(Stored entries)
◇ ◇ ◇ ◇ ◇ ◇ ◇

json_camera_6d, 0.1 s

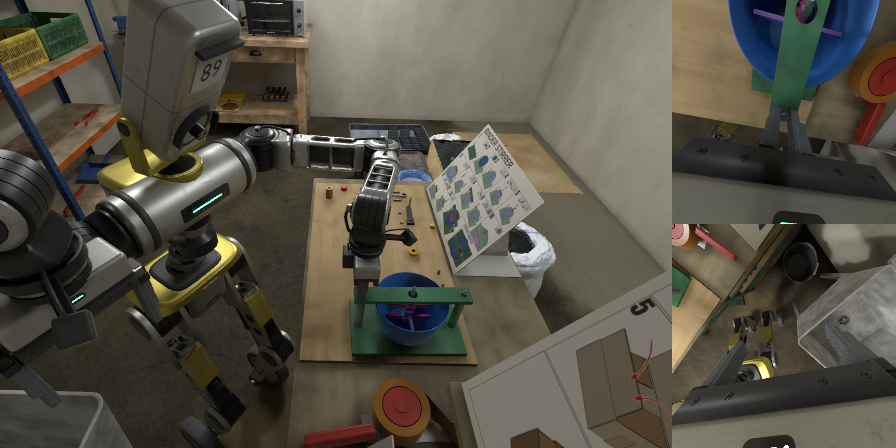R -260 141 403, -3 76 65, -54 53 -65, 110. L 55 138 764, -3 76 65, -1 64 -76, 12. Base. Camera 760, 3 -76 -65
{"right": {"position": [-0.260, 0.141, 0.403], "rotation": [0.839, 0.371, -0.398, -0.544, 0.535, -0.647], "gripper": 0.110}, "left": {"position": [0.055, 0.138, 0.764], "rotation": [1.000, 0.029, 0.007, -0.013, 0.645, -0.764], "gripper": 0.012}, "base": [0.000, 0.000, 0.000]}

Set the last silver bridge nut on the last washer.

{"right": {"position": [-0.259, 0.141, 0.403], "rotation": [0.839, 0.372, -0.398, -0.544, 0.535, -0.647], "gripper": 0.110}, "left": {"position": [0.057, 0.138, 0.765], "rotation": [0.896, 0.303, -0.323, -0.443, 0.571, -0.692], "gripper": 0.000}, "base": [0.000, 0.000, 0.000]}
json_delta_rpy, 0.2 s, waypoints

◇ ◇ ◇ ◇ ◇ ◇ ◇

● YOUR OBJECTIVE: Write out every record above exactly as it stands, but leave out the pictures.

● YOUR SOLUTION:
json_camera_6d, 0.1 s

R -260 141 403, -3 76 65, -54 53 -65, 110. L 55 138 764, -3 76 65, -1 64 -76, 12. Base. Camera 760, 3 -76 -65
{"right": {"position": [-0.260, 0.141, 0.403], "rotation": [0.839, 0.371, -0.398, -0.544, 0.535, -0.647], "gripper": 0.110}, "left": {"position": [0.055, 0.138, 0.764], "rotation": [1.000, 0.029, 0.007, -0.013, 0.645, -0.764], "gripper": 0.012}, "base": [0.000, 0.000, 0.000]}

Set the last silver bridge nut on the last washer.

{"right": {"position": [-0.259, 0.141, 0.403], "rotation": [0.839, 0.372, -0.398, -0.544, 0.535, -0.647], "gripper": 0.110}, "left": {"position": [0.057, 0.138, 0.765], "rotation": [0.896, 0.303, -0.323, -0.443, 0.571, -0.692], "gripper": 0.000}, "base": [0.000, 0.000, 0.000]}
json_delta_rpy, 0.2 s, waypoints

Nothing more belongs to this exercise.